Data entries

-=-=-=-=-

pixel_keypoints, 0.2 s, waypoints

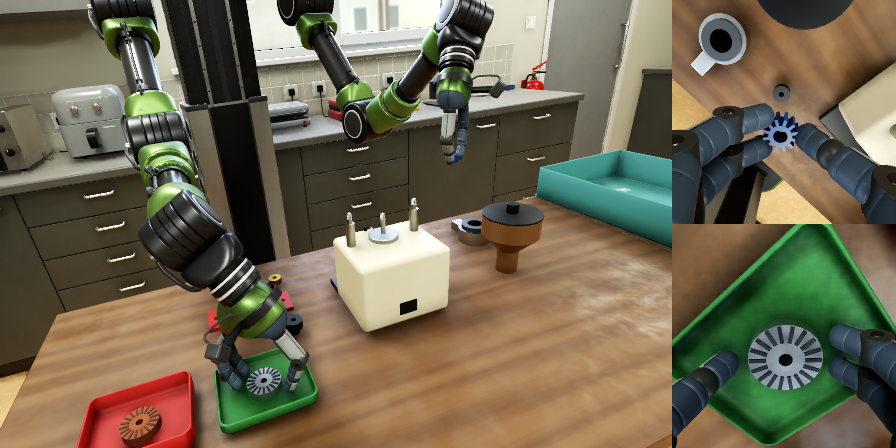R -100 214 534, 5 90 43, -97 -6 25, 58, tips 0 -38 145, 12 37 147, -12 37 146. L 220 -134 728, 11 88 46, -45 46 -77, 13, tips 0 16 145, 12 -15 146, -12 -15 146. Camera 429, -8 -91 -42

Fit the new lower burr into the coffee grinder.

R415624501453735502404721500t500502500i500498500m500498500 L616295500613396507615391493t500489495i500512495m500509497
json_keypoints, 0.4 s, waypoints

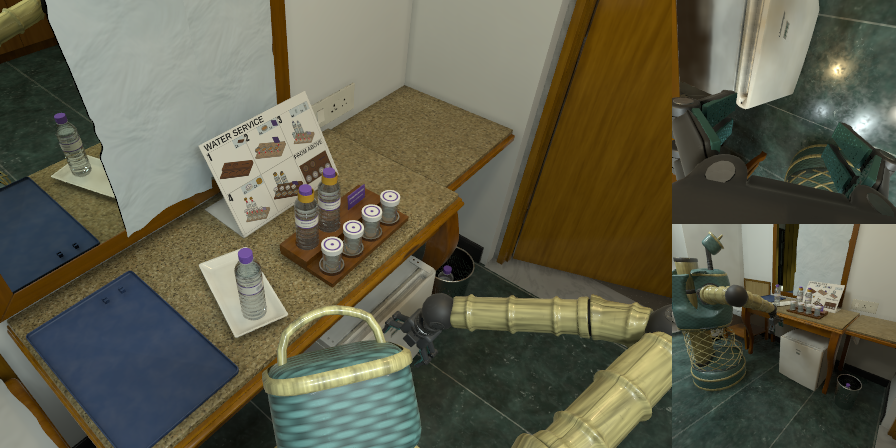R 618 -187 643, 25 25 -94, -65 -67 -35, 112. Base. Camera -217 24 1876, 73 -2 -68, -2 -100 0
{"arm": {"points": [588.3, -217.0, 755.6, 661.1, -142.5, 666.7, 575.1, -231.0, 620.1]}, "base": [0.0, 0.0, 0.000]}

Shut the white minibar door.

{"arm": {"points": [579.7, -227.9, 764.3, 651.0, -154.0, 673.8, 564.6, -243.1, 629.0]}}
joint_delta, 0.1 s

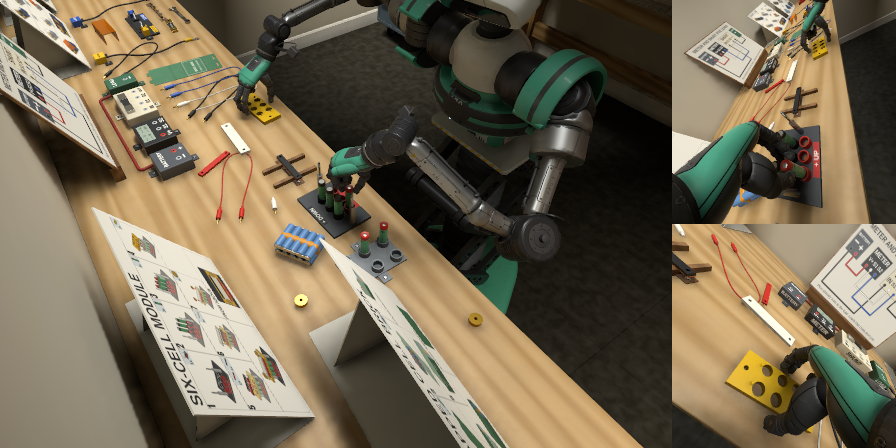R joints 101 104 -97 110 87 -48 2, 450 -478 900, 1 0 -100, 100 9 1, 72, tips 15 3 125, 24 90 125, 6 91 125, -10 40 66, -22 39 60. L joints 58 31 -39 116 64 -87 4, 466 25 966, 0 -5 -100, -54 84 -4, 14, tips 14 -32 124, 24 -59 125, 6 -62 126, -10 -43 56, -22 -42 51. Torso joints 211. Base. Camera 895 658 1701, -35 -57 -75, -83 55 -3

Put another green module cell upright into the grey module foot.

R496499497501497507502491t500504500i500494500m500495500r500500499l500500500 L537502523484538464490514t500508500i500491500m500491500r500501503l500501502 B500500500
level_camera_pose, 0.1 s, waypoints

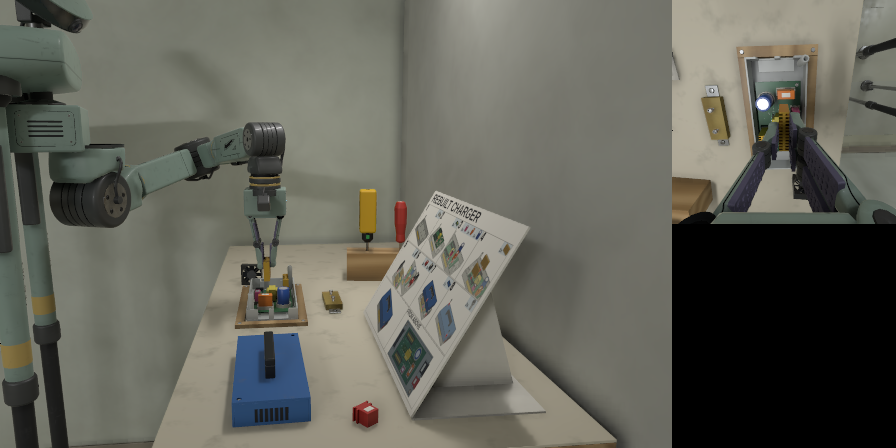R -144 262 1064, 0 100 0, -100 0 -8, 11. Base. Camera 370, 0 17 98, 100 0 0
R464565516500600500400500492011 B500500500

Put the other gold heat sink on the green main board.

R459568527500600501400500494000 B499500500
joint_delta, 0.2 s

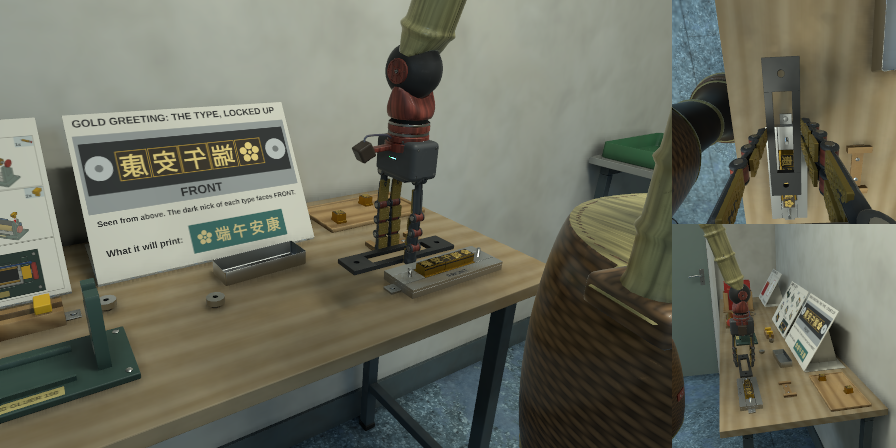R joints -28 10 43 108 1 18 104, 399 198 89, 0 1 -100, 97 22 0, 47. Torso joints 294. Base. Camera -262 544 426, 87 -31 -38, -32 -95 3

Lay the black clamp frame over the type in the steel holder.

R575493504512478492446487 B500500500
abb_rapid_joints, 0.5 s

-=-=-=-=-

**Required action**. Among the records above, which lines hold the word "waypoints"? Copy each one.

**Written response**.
pixel_keypoints, 0.2 s, waypoints
json_keypoints, 0.4 s, waypoints
level_camera_pose, 0.1 s, waypoints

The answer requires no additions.